Miał zakaz zbliżania w Anglii, podobny otrzymał w Polsce
Dozór i zakaz zbliżania się, usłyszał 41-letni mężczyzna zatrzymany przez policjantów z Konstancina - Jeziornej. Z zebranych przez mundurowych informacji wynika, że dwa lata temu za znęcanie się nad małżonką sąd w Wielkiej Brytanii wydał już taki zakaz i skazał go na trzy miesięczny areszt. W Polsce oprócz zakazu zbliżania się, otrzymał także policyjny dozór.

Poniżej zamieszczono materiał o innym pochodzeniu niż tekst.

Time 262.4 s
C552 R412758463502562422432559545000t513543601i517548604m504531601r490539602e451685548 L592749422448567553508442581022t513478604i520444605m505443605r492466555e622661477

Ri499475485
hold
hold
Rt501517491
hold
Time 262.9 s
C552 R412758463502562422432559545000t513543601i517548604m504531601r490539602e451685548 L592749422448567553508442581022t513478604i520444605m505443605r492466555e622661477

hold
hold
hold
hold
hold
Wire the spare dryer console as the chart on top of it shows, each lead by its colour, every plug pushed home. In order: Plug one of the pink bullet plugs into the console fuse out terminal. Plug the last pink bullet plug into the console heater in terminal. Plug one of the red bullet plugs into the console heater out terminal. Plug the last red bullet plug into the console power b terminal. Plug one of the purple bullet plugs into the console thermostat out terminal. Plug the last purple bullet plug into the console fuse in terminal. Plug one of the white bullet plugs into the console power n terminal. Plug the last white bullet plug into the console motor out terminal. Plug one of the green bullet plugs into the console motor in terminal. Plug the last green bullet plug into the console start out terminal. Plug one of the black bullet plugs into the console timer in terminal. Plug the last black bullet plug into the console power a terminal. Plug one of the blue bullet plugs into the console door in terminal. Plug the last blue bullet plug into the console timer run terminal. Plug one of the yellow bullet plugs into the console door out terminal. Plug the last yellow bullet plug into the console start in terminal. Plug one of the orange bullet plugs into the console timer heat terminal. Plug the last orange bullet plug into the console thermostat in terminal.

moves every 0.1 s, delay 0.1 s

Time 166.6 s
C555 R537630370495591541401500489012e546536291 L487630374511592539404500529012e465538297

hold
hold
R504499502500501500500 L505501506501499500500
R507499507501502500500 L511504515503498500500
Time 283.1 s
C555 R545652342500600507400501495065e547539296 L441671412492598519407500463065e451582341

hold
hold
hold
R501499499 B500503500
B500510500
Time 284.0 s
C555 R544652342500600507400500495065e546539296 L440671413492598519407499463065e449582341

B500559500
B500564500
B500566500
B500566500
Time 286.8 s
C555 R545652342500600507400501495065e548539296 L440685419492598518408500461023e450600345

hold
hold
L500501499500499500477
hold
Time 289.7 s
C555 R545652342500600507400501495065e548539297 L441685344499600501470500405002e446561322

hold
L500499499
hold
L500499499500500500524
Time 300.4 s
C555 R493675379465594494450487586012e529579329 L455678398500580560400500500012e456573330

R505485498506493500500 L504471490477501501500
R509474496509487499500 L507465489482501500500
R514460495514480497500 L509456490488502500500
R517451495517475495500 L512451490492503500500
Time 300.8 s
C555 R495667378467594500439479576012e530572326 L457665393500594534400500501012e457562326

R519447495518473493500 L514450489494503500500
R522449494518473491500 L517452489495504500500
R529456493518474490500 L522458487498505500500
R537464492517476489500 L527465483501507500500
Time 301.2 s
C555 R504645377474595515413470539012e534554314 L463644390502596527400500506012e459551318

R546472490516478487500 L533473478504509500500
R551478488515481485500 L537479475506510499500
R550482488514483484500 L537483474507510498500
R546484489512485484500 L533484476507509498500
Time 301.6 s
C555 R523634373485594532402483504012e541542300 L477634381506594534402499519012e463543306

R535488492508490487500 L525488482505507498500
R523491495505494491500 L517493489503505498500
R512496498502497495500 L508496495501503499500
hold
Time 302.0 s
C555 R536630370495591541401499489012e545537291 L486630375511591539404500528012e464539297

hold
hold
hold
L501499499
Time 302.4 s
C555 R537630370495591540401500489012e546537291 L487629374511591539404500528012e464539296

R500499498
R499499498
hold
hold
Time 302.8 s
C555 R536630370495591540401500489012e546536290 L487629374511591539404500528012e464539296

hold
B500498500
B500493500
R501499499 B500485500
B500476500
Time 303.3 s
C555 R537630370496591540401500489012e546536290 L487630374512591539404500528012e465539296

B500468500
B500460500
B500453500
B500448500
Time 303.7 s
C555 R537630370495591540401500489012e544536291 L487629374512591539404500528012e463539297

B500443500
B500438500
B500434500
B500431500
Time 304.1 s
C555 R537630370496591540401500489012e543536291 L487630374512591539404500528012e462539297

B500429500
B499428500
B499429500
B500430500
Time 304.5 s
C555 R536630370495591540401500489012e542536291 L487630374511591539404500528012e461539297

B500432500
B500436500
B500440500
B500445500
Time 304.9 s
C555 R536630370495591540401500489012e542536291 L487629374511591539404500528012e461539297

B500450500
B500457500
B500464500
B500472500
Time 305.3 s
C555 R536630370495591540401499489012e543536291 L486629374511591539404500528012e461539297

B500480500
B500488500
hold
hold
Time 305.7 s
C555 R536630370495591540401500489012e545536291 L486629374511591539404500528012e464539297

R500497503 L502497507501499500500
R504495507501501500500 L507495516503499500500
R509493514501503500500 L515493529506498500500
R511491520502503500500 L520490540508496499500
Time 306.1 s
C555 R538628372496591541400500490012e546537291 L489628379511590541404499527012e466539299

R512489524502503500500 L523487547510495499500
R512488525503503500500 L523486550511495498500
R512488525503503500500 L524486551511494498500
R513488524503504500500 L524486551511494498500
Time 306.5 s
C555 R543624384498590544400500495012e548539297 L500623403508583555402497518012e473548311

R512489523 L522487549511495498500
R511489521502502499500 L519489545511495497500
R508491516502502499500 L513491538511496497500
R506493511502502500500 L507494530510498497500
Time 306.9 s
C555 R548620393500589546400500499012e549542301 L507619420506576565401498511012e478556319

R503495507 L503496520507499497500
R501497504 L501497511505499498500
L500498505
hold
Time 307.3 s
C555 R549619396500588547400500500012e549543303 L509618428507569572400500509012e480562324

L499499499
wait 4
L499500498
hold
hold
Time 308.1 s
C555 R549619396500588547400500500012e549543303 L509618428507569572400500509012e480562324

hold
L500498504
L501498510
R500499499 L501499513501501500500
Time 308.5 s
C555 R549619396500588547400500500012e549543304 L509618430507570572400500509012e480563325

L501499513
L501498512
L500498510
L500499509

Policjanci z komisariatu w Konstancinie - Jeziornej zostali wezwani do pilnej interwencji domowej. Według relacji alarmującej osoby, kobieta wzywała pomocy. Gdy pod wskazanym adresem znaleźli się funkcjonariusze z miejscowego komisariatu, mężczyzna zbiegł. Poszkodowaną okazała się kobieta, która jak stwierdziła, była kopana i duszona przez przez swojego męża.
Za 41-latkiem udali się policjanci, którzy zatrzymali go już po kilkunastu minutach. Mężczyzna został osadzony w policyjnej celi, tu podczas jego sprawdzania ujawniono, że w niedalekiej przeszłości był on już zatrzymywany na terenie Wielkiej Brytanii. Powodem było stosowanie przemocy wobec małżonki. Decyzją angielskiego sądu mężczyzna trafił na trzy miesiące do aresztu i usłyszał zakaz zbliżania się.
Policjanci z Konstancina doprowadzili go już do piaseczyńskiej prokuratury gdzie złożył swoje wyjaśnienia. Decyzją prokuratora mężczyzna został obięty policyjnym dozorem i jak poprzednio, zakazem zbliżania się do swojej małżonki.